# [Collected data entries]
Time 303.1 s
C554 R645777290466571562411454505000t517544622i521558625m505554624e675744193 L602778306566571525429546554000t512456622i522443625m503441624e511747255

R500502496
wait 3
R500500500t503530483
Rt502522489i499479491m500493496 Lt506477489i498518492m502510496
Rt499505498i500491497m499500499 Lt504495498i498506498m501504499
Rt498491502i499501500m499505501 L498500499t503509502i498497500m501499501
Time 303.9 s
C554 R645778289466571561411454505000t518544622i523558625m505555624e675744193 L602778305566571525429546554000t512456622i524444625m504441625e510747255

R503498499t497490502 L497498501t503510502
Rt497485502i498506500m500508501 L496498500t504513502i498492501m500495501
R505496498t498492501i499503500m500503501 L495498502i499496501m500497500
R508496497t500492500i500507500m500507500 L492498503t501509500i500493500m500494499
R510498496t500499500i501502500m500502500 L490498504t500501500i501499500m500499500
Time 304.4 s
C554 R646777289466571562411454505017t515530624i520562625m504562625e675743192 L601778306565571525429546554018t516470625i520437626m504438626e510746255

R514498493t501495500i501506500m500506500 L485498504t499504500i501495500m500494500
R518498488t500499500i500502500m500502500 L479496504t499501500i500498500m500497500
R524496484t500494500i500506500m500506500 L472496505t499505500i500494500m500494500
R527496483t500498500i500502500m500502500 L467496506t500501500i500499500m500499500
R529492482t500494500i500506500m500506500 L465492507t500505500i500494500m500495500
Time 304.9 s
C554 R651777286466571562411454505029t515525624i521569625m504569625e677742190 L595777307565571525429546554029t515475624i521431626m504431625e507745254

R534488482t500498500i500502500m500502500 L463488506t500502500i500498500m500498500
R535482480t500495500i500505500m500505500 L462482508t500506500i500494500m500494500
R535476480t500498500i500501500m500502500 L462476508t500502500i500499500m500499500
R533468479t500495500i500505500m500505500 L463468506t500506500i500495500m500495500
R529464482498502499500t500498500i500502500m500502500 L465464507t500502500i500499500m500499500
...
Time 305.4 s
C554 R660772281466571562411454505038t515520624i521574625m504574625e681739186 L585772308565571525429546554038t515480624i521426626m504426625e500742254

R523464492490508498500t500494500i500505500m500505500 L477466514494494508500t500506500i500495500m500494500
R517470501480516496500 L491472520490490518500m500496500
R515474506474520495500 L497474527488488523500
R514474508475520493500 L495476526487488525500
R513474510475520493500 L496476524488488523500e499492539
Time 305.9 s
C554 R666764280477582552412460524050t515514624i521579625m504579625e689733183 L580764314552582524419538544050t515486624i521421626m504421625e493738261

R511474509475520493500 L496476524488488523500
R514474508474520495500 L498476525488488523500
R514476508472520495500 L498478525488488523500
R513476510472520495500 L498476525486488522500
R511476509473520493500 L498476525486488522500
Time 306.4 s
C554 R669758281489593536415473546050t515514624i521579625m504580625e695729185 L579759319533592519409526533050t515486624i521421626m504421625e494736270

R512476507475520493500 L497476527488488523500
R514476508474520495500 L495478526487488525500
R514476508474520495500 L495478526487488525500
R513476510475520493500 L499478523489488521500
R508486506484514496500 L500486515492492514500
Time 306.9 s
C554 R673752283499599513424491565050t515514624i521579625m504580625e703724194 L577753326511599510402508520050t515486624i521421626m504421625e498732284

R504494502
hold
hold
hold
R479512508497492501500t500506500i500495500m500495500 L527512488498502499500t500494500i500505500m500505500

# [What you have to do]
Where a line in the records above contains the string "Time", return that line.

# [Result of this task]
Time 303.1 s
Time 303.9 s
Time 304.4 s
Time 304.9 s
Time 305.4 s
Time 305.9 s
Time 306.4 s
Time 306.9 s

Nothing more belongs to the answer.